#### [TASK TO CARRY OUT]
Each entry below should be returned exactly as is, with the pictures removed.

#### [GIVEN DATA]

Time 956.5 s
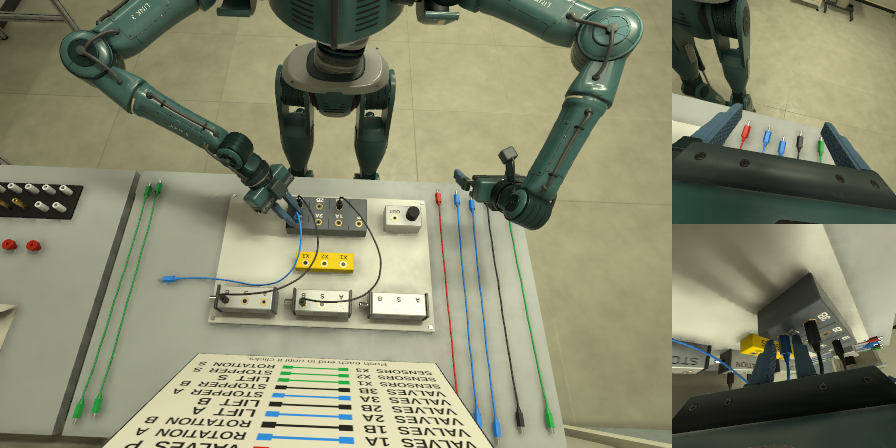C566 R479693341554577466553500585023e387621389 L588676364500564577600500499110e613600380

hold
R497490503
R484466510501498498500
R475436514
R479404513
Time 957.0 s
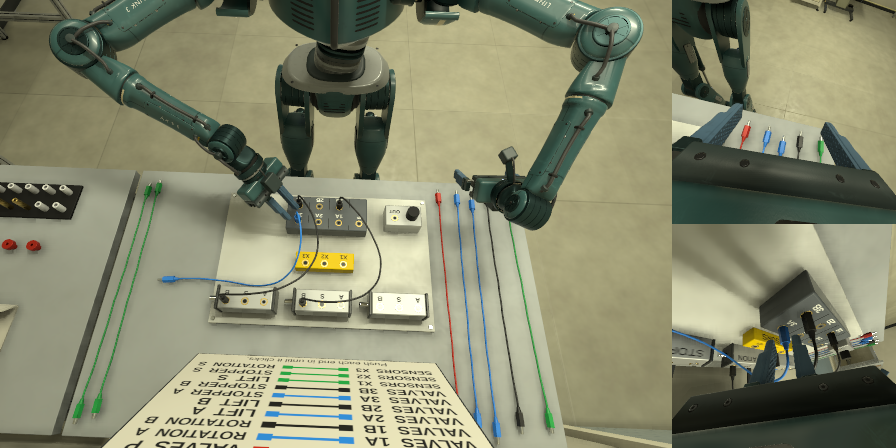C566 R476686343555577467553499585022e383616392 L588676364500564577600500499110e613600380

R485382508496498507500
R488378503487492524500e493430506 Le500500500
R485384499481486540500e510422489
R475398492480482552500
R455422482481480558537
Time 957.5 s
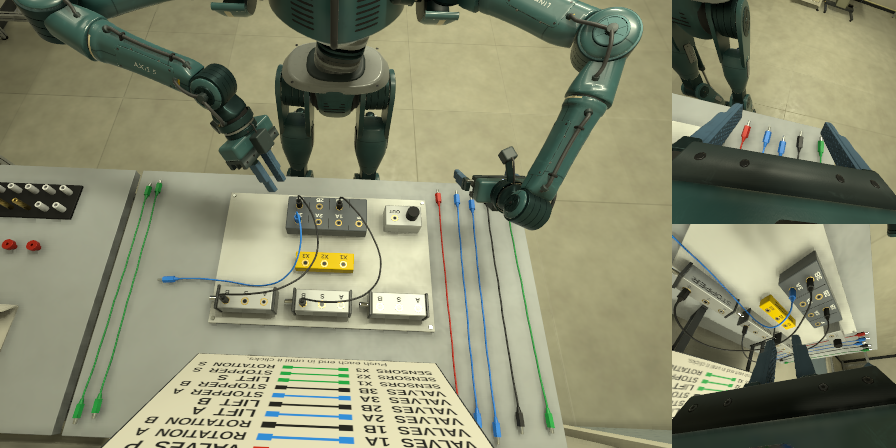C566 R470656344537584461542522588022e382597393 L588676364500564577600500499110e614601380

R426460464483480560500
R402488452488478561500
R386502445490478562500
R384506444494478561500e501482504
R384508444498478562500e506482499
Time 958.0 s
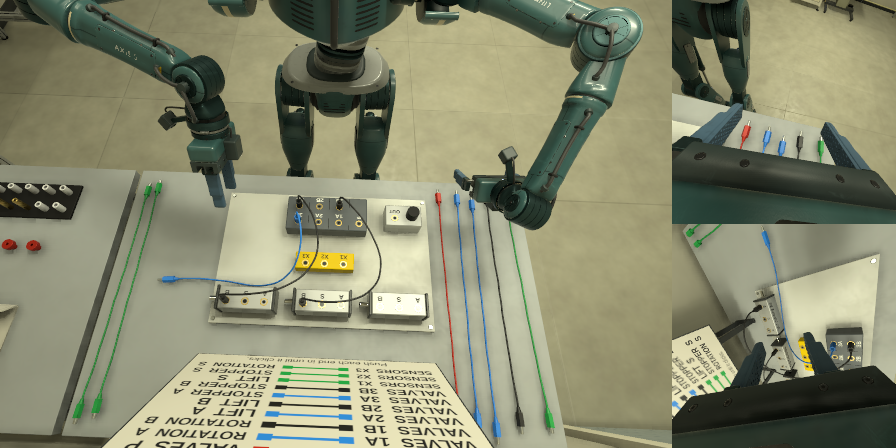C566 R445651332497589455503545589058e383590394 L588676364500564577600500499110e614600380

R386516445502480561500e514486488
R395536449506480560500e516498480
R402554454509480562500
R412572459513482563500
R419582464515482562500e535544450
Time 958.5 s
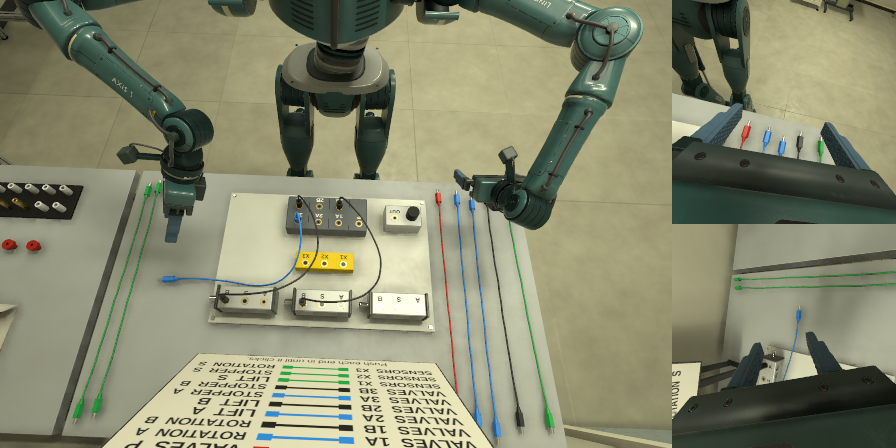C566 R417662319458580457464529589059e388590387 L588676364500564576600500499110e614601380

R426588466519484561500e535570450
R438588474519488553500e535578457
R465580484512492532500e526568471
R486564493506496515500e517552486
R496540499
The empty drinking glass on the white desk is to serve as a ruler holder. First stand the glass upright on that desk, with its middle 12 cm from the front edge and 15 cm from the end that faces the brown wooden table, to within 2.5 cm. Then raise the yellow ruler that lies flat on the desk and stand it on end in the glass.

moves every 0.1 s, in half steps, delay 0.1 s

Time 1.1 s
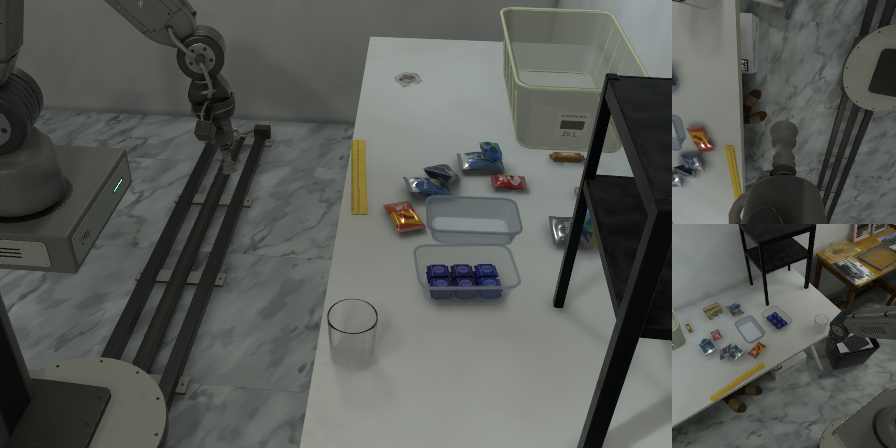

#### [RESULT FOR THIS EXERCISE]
Time 956.5 s
C566 R479693341554577466553500585023e387621389 L588676364500564577600500499110e613600380

hold
R497490503
R484466510501498498500
R475436514
R479404513
Time 957.0 s
C566 R476686343555577467553499585022e383616392 L588676364500564577600500499110e613600380

R485382508496498507500
R488378503487492524500e493430506 Le500500500
R485384499481486540500e510422489
R475398492480482552500
R455422482481480558537
Time 957.5 s
C566 R470656344537584461542522588022e382597393 L588676364500564577600500499110e614601380

R426460464483480560500
R402488452488478561500
R386502445490478562500
R384506444494478561500e501482504
R384508444498478562500e506482499
Time 958.0 s
C566 R445651332497589455503545589058e383590394 L588676364500564577600500499110e614600380

R386516445502480561500e514486488
R395536449506480560500e516498480
R402554454509480562500
R412572459513482563500
R419582464515482562500e535544450
Time 958.5 s
C566 R417662319458580457464529589059e388590387 L588676364500564576600500499110e614601380

R426588466519484561500e535570450
R438588474519488553500e535578457
R465580484512492532500e526568471
R486564493506496515500e517552486
R496540499
The empty drinking glass on the white desk is to serve as a ruler holder. First stand the glass upright on that desk, with its middle 12 cm from the front edge and 15 cm from the end that faces the brown wooden table, to within 2.5 cm. Then raise the yellow ruler that lies flat on the desk and stand it on end in the glass.

moves every 0.1 s, in half steps, delay 0.1 s

Time 1.1 s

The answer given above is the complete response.